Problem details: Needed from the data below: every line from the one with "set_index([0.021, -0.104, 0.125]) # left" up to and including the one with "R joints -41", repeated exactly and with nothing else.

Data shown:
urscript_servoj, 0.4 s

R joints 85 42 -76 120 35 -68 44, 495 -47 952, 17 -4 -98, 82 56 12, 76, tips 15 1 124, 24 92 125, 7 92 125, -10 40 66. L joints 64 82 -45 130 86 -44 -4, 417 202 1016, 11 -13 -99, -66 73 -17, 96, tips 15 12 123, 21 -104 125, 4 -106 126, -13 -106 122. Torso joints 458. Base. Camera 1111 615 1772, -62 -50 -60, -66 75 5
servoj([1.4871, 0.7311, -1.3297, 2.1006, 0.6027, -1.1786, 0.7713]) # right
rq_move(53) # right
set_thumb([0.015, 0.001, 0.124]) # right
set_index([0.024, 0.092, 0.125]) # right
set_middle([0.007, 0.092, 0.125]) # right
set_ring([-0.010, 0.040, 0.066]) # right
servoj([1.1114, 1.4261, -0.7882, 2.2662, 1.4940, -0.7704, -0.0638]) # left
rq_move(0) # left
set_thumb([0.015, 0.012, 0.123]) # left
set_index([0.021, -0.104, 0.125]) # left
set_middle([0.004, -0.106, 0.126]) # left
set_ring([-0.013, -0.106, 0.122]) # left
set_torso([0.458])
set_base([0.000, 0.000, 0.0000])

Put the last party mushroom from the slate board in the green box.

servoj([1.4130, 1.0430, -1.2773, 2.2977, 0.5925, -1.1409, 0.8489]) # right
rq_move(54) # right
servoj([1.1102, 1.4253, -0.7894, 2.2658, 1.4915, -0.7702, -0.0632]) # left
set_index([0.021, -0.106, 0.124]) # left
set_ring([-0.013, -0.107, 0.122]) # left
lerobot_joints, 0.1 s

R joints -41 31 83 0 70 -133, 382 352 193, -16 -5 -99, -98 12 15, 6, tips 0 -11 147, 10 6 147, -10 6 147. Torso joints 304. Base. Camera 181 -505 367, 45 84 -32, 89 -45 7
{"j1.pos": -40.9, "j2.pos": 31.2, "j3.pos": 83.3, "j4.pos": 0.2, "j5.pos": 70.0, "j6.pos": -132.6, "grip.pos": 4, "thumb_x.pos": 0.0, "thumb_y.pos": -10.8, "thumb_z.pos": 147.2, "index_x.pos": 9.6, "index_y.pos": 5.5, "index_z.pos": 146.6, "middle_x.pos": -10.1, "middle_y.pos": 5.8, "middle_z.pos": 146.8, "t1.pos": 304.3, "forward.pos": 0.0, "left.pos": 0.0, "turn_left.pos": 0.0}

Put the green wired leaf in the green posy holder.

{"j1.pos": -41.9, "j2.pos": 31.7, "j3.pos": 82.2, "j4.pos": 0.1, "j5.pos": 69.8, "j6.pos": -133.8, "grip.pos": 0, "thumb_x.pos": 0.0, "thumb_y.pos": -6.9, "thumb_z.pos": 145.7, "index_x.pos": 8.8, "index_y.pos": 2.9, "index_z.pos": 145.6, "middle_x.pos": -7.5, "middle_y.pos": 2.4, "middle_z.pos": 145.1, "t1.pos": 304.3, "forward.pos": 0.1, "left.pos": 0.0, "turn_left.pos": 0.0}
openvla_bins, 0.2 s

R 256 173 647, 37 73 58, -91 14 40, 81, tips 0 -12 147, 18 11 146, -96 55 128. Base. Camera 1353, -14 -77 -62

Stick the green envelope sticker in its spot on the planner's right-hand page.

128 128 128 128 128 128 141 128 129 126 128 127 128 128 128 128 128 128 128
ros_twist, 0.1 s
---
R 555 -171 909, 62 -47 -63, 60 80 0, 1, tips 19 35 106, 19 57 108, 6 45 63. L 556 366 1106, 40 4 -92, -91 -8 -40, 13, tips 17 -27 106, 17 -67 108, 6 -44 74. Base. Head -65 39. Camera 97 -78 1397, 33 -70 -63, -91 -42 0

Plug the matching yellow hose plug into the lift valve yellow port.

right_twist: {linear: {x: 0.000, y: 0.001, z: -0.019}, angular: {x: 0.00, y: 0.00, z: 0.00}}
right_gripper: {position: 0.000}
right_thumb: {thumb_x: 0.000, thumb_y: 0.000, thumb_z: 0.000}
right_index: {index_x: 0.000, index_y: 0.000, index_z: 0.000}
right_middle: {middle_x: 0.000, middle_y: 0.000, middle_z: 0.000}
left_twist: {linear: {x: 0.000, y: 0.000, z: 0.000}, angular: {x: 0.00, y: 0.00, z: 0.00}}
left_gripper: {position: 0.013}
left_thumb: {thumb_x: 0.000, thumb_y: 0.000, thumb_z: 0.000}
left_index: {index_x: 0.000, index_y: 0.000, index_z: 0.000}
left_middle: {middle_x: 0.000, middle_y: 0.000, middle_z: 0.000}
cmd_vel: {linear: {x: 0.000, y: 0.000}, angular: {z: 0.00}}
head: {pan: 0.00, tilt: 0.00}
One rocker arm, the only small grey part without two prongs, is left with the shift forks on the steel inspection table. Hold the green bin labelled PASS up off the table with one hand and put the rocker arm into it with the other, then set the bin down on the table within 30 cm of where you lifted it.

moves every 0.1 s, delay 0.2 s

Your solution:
set_index([0.021, -0.104, 0.125]) # left
set_middle([0.004, -0.106, 0.126]) # left
set_ring([-0.013, -0.106, 0.122]) # left
set_torso([0.458])
set_base([0.000, 0.000, 0.0000])

Put the last party mushroom from the slate board in the green box.

servoj([1.4130, 1.0430, -1.2773, 2.2977, 0.5925, -1.1409, 0.8489]) # right
rq_move(54) # right
servoj([1.1102, 1.4253, -0.7894, 2.2658, 1.4915, -0.7702, -0.0632]) # left
set_index([0.021, -0.106, 0.124]) # left
set_ring([-0.013, -0.107, 0.122]) # left
lerobot_joints, 0.1 s

R joints -41 31 83 0 70 -133, 382 352 193, -16 -5 -99, -98 12 15, 6, tips 0 -11 147, 10 6 147, -10 6 147. Torso joints 304. Base. Camera 181 -505 367, 45 84 -32, 89 -45 7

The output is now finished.